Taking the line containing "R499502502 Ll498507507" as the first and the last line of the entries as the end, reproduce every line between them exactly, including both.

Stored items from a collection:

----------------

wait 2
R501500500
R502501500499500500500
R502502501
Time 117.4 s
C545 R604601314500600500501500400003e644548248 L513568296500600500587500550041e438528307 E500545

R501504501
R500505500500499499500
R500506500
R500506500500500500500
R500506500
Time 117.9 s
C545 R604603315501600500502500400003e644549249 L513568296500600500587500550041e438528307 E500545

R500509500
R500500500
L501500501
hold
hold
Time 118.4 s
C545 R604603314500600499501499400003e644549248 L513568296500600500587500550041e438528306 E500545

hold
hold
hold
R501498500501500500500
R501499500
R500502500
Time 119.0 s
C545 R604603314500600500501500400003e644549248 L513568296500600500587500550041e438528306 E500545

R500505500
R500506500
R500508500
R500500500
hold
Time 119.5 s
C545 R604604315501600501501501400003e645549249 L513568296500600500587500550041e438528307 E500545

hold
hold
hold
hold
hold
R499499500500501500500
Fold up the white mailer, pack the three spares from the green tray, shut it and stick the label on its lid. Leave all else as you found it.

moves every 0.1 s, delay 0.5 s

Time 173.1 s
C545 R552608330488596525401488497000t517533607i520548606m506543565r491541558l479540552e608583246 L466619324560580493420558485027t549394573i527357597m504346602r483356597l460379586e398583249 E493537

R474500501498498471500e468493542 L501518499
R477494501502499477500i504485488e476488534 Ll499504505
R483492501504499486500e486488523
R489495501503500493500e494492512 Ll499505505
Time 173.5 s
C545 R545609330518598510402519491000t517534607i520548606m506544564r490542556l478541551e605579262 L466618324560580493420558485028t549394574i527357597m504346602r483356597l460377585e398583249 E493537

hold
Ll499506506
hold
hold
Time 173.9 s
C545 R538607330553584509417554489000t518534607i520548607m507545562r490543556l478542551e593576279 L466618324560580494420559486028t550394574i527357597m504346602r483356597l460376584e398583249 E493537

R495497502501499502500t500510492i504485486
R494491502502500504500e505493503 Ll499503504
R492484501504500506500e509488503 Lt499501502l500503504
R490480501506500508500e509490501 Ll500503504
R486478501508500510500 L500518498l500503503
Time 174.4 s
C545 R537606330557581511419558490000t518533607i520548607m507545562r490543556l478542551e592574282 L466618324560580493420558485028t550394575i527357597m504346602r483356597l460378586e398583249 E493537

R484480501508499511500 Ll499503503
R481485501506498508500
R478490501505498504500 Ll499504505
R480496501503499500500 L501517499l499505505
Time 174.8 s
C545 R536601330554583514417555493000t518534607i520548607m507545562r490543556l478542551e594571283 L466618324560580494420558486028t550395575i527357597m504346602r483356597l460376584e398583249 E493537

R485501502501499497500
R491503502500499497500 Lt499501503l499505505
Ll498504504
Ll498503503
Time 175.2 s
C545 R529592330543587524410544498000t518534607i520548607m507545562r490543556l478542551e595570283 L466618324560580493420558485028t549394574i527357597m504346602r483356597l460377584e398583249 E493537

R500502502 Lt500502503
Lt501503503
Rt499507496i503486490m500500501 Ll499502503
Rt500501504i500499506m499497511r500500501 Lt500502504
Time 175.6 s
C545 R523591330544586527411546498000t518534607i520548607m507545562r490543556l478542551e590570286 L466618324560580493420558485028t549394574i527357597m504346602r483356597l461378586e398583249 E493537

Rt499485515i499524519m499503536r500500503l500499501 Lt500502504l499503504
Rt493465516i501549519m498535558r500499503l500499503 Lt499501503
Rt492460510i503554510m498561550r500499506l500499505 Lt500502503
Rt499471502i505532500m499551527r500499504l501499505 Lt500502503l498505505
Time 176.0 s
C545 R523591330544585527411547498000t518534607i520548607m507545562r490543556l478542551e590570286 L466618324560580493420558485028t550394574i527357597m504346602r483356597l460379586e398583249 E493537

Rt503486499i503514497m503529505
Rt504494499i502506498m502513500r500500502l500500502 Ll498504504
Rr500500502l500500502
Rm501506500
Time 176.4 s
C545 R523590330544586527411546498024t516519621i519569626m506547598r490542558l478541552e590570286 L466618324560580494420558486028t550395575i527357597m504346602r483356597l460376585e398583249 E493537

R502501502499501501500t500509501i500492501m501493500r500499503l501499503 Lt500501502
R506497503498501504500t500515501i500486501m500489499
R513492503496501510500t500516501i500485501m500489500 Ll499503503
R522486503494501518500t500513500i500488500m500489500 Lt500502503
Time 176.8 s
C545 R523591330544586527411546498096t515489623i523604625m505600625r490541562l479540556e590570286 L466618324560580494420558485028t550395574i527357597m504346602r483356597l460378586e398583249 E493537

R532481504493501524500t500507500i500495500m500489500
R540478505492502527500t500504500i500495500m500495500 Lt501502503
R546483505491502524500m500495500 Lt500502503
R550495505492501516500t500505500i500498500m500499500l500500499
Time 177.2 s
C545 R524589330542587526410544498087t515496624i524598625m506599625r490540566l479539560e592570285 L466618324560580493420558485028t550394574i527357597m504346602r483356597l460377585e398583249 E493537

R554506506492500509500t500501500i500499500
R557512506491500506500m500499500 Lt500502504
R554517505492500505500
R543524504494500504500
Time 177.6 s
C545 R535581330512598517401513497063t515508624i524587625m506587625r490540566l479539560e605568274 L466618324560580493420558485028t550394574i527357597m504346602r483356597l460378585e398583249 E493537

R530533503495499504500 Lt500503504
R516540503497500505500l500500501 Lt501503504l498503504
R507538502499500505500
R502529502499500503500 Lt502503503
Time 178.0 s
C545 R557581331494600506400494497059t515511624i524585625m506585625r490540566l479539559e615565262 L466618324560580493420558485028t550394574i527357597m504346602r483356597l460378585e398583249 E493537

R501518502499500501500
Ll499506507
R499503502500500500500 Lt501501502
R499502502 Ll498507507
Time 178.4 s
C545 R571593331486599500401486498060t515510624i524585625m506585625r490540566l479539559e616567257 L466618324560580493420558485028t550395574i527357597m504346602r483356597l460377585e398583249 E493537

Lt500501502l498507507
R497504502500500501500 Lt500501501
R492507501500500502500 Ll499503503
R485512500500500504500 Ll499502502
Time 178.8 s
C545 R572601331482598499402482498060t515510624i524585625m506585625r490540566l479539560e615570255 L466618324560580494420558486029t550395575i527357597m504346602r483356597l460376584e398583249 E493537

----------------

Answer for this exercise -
R499502502 Ll498507507
Time 178.4 s
C545 R571593331486599500401486498060t515510624i524585625m506585625r490540566l479539559e616567257 L466618324560580493420558485028t550395574i527357597m504346602r483356597l460377585e398583249 E493537

Lt500501502l498507507
R497504502500500501500 Lt500501501
R492507501500500502500 Ll499503503
R485512500500500504500 Ll499502502
Time 178.8 s
C545 R572601331482598499402482498060t515510624i524585625m506585625r490540566l479539560e615570255 L466618324560580494420558486029t550395575i527357597m504346602r483356597l460376584e398583249 E493537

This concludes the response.